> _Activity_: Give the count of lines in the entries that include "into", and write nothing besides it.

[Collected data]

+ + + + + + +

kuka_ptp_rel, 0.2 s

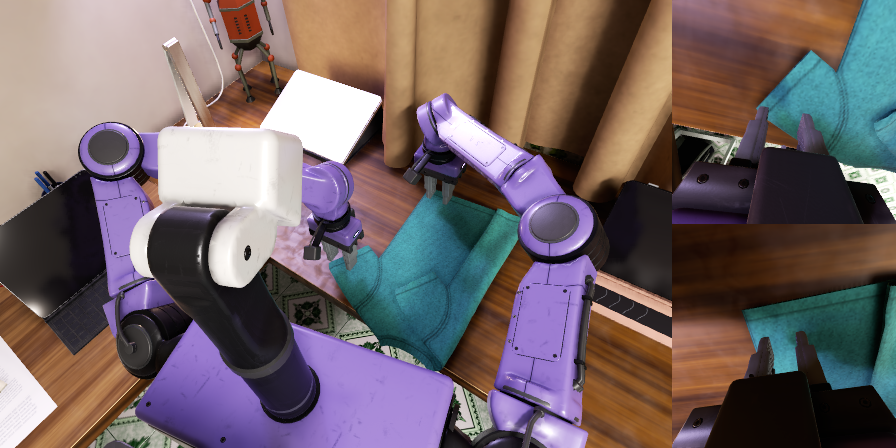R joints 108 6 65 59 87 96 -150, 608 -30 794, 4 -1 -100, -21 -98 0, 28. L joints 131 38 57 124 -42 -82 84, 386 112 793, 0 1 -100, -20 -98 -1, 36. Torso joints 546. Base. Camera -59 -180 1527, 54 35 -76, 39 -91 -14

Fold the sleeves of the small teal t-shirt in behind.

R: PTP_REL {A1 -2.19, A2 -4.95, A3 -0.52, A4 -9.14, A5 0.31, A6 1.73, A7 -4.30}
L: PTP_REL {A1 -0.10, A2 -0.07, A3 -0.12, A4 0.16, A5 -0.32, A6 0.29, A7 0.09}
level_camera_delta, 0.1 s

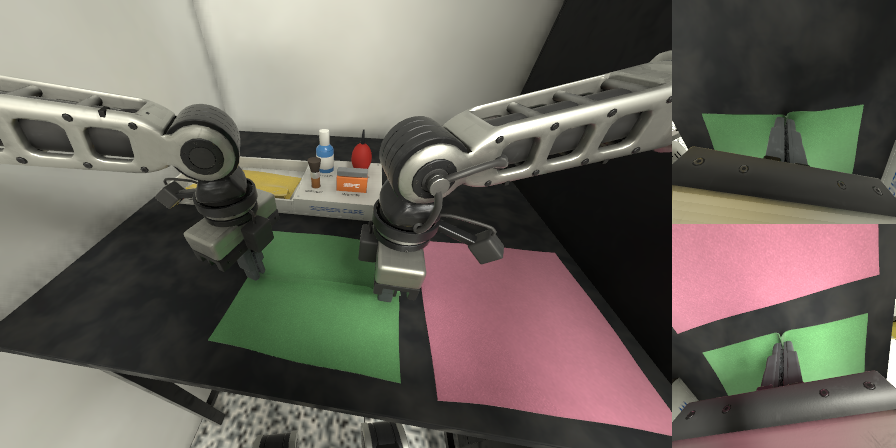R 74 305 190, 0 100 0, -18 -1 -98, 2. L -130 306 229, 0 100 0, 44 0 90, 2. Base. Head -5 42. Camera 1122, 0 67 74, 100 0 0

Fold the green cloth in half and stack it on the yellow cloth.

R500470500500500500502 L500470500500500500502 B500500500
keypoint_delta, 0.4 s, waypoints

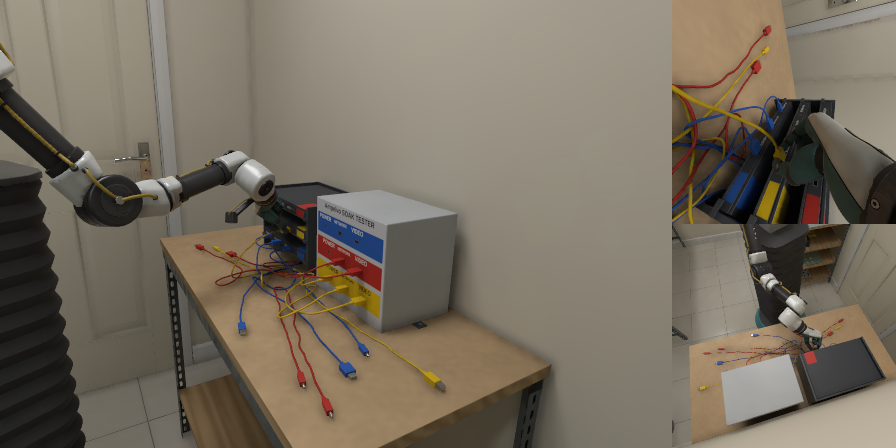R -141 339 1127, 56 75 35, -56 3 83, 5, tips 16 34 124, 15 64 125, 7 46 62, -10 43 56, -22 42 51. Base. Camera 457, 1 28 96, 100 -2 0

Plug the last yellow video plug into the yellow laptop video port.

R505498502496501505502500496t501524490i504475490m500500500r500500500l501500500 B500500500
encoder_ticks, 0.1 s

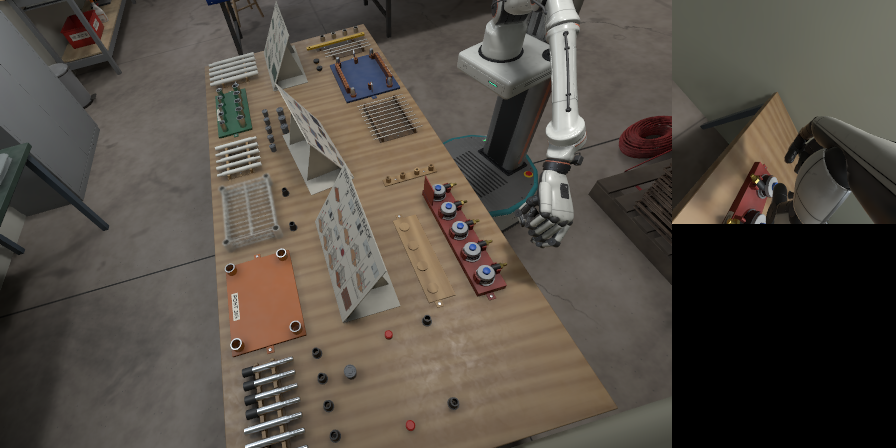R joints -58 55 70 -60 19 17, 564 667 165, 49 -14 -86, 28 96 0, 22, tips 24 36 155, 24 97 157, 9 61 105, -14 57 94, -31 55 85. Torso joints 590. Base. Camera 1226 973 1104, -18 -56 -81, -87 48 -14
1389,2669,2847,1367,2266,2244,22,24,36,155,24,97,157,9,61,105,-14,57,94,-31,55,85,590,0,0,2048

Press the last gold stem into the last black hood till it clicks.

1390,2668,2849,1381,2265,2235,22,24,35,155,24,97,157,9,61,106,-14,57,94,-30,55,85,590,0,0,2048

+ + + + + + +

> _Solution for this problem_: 2